I want to prove that knowing $P(A \mid C) > P(B \mid C)$ and $P(A \mid C^c) > P(B \mid C^c)$ then $P(A) > P(B)$. I feel like I know this is true, but every time I try to break down the formulas with Baye's formulas and such I keep hitting a dead end. Is there any way someone can give me a hint on where to start, or maybe this is wrong and there is some counter example I should give.
Once again the idea is to prove that knowing $P(A \mid C) > P(B \mid C)$ and $P(A \mid C^c) > P(B \mid C^c)$ then $P(A) > P(B)$.
 A: Notice that the first relation implies that $\textbf{P}(A\cap C) > \textbf{P}(B\cap C)$.
Similarly, the second restriction implies that $\textbf{P}(A\cap C^{c}) > \textbf{P}(B\cap C^{c})$.

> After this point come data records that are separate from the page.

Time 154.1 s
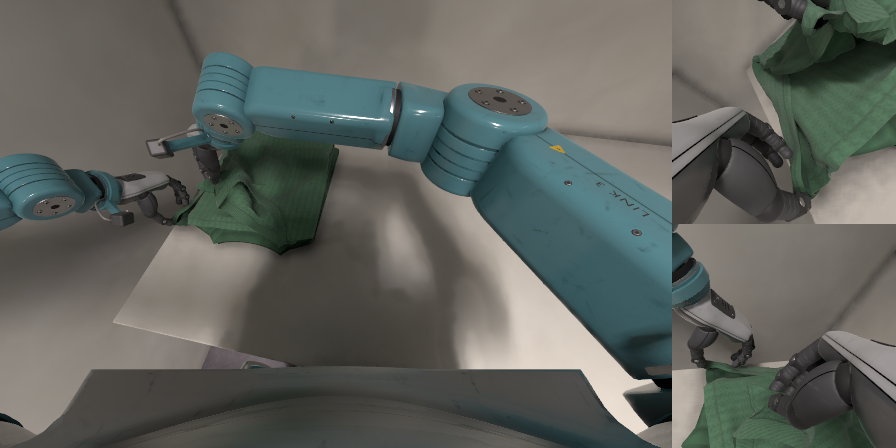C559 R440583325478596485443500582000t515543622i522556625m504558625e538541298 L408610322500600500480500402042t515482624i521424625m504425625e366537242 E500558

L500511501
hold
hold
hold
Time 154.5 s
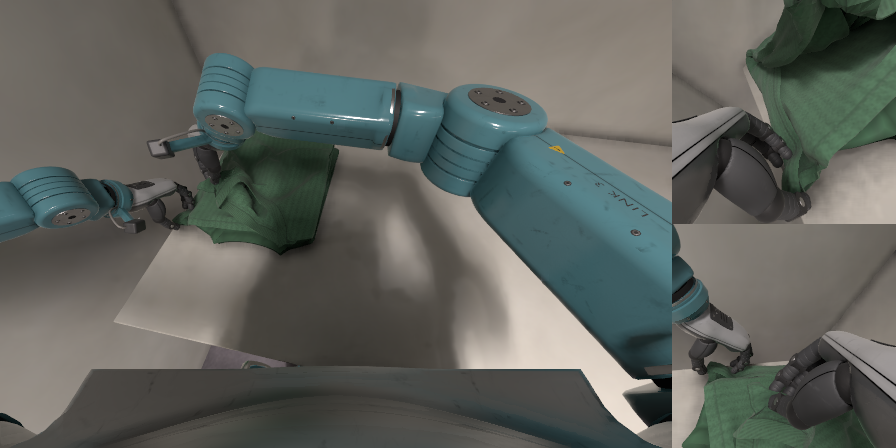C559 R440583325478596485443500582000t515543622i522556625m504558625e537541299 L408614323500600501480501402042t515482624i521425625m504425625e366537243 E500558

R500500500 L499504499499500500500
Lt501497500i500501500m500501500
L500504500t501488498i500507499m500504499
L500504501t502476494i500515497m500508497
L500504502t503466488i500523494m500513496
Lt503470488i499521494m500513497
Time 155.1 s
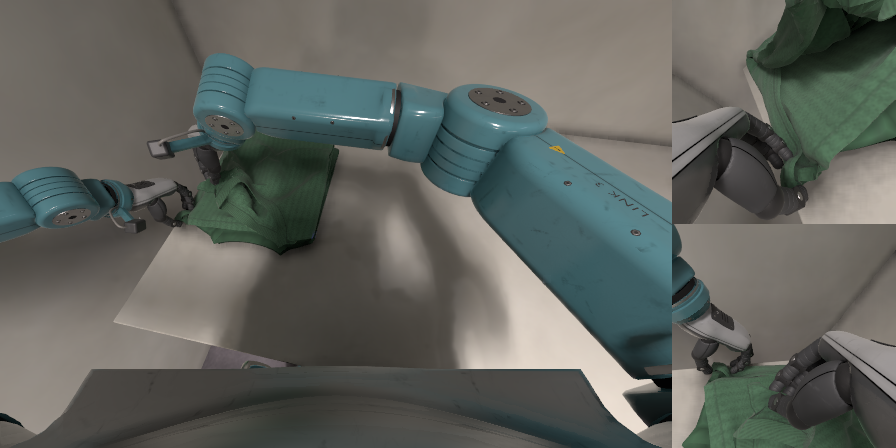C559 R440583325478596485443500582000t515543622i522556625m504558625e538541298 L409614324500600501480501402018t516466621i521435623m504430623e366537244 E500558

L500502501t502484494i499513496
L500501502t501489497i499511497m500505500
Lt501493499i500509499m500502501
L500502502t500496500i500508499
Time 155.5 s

Based on the such assumptions, one has that:
\begin{align*}
\textbf{P}(A\cap C^{c}) - \textbf{P}(B\cap C^{c}) = \textbf{P}(A) - \textbf{P}(A\cap C) - \textbf{P}(B) + \textbf{P}(B\cap C) > 0
\end{align*}
where the last result tells us that:
\begin{align*}
\textbf{P}(A) - \textbf{P}(B) > \textbf{P}(A\cap C) - \textbf{P}(B\cap C) > 0
\end{align*}
which is exactly the property we are looking for.
Hopefully this helps!
A: We know:
\begin{align*}
P(A \mid C) & > P(B \mid C) \\
P(A \mid C^{\mathsf{c}}) & > P(B \mid C^{\mathsf{c}}) \\
P(C) & > 0 \\
P(C^{\mathsf{c}}) & > 0 \\
P(A) & = P(A \mid C) P(C) + P(A \mid C^{\mathsf{c}}) P(C^{\mathsf{c}}) \\
P(B) & = P(B \mid C) P(C) + P(B \mid C^{\mathsf{c}}) P(C^{\mathsf{c}})
\end{align*}
Note that $P(C) > 0$ is an implicit hypothesis, otherwise $P(A \mid C)$ is not defined. Likewise $P(C^{\mathsf{c}}) > 0$ is an implicit hypothesis, otherwise $P(A \mid C^{\mathsf{c}})$ is not defined.
From all these, it follows:
\begin{align*}
P(A \mid C) P(C) + P(A \mid C^{\mathsf{c}}) P(C^{\mathsf{c}}) & > P(B \mid C) P(C) + P(B \mid C^{\mathsf{c}}) P(C^{\mathsf{c}}) \\
P(A) & > P(B)
\end{align*}